West Berlin election outcome shakes 'house of Helmut'

The conservatives are smiling, the house squatters are dancing, and West German Chancellor Helmut Schmidt is worrying after what is widely billed here as the most important election in Berlin since 1946.

The election has raised altogether new issues of a minority city government, a hint of possible national government change through coalition shifts, and polarization between West Berlin's youth and counterculture and the conservative establishment.
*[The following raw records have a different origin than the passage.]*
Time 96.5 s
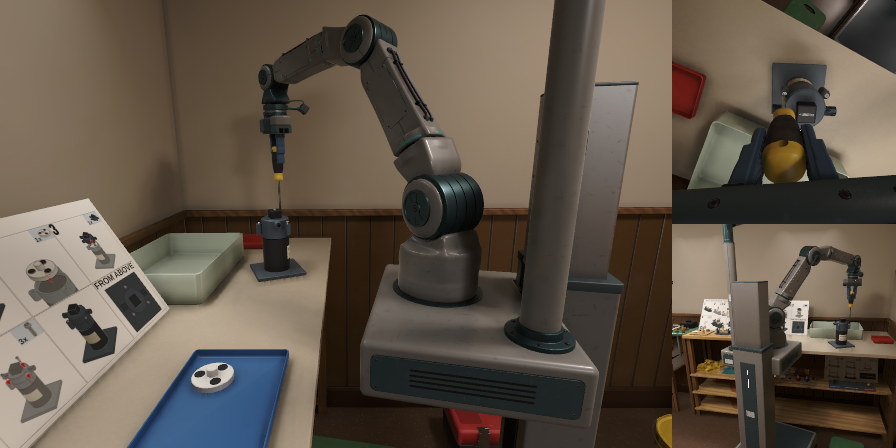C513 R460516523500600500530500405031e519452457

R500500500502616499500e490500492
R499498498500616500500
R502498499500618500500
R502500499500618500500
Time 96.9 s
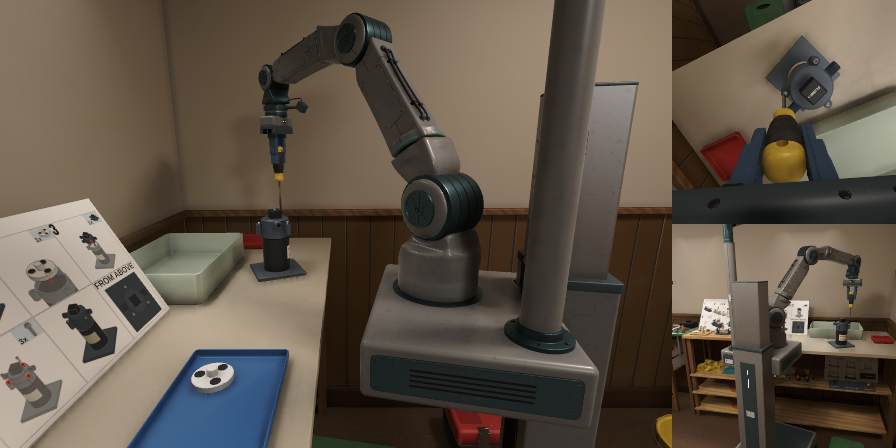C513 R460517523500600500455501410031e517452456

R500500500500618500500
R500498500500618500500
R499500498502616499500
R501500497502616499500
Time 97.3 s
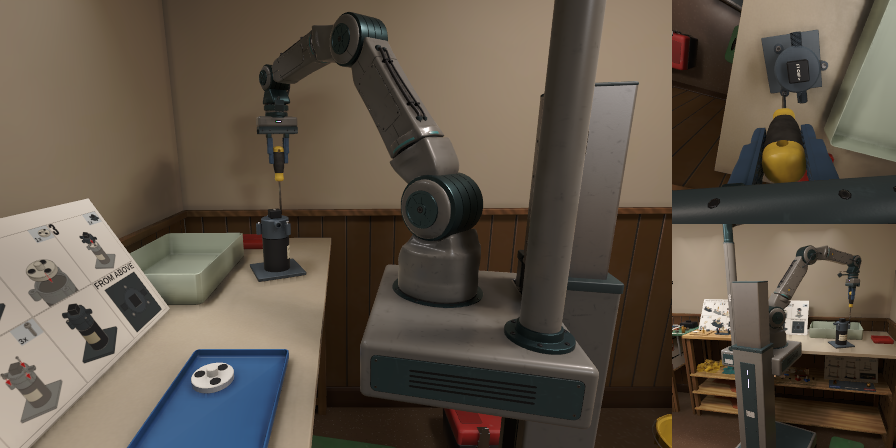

In the May 10 election the conservative Christian Democratic Union (CDU) won 65 seats and 47.9 percent of the votes to take City Hall away from the Social Democrats (SPD) for the first time in three decades. The Social Democrats, hurt by a financial scandal that triggered early elections, dropped to 52 seats and 38.4 percent of the votes.
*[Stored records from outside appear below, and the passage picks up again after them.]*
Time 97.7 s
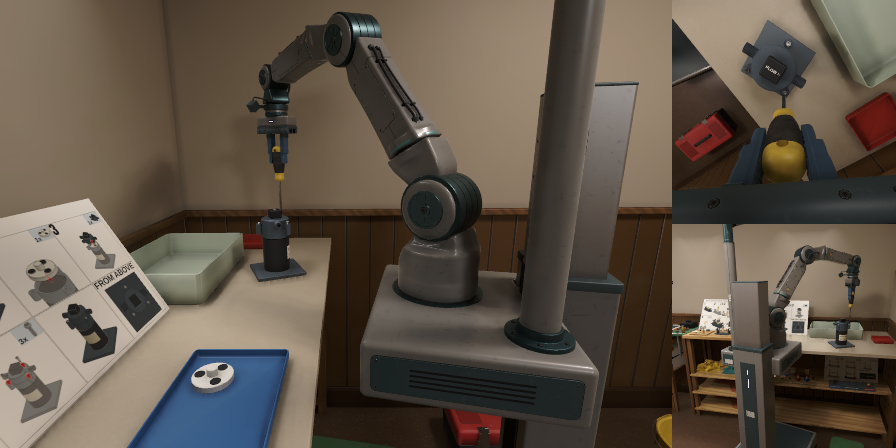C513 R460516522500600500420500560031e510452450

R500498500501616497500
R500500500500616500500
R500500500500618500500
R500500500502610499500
The Free Democratic Party (FDP, or Liberals) stayed above the 5 percent minimum to keep seven seats.

The fledgling Alternative List (AL), the pro-squatter, environmentalist, protest party that represents West Berlin's thriving counterculture, took nine seats with 7.2 percent of the votes.
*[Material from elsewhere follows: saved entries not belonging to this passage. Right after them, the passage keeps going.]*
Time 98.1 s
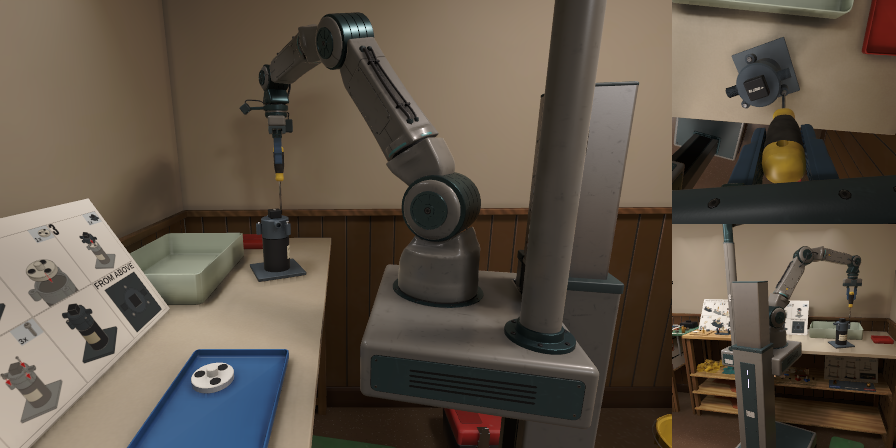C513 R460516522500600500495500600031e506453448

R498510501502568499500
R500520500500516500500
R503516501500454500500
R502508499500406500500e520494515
The clearest winner in all this is the West Berlin mayor-elect, Richard von Weizsacker, a highly respected senior CDU politician who came to West Berlin two years ago to run unsuccessfully for mayor in the last election. Von Weizsacker, a moderate, is best known for leading the hard-liners within his party to accept finally, the Social Democrats' detente policy with East Germany -- begun a decade ago by former West Berlin mayor and then West German Chancellor Willy Brandt.

The Liberals must now choose between joining the CDU in a coalition or playing an opposition role. Both options are unpalatable. In the former case the FDP would drop its long partnership with the Social Democrats and violate a specific campaign promise not to do so. In the latter case the FDP would be accused the irresponsibility in letting West Berlin become "ungovernable," with a minority government. (The CDU is just two seats short of a majority.)

The decision will be made by the West Berlin Liberals for reasons of city politics. But the ramifications could be nationwide. Historically, West Germany's legislative majorities have changed only with a change in coalition preference of the swing-vote FDP --and any national FDP shift so far has been scouted first by a shift of a regional FDP.

After last October's general election the national FDP made it clear that it expects to maintain its decade-long coalition with Chancellor Schmidt's Social Democrats for the next four years. Most close political observers expect this coalition to continue, barring major turmoil within the SDP. The CDU, however -- following the defeat of its right-wing candidate, Franz Josef Strauss, last October -- has made itself conspicuously available for any future coalition with the FDP.

And Schmidt's political troubles -- compounded by the West Berlin humiliation -- are mounting; junior SPD rebels are opposing Schmidt's leadership on a subject dear to the Liberals: NATO nuclear weapons.

It is not yet clear how far the nine AL city councillors will channel the various protests of their constituency into the formal political process and how far they will use their new inside political information (as promised in their campaign) to guide street demonstrations and other "apolitical opposition." Some of the AL councillors, like Otto Schily -- who made his name as a lawyer for Baader-Meinhof terrorists -- are committed leftists. Others are nonideological ecologists.

In any case, the AL turnout showed that a substantial block of voters are fed up with the closed-shop politics of the three established parties. And it is precisely these voters who are most suspicious of the con servatives and therefore of the new city government.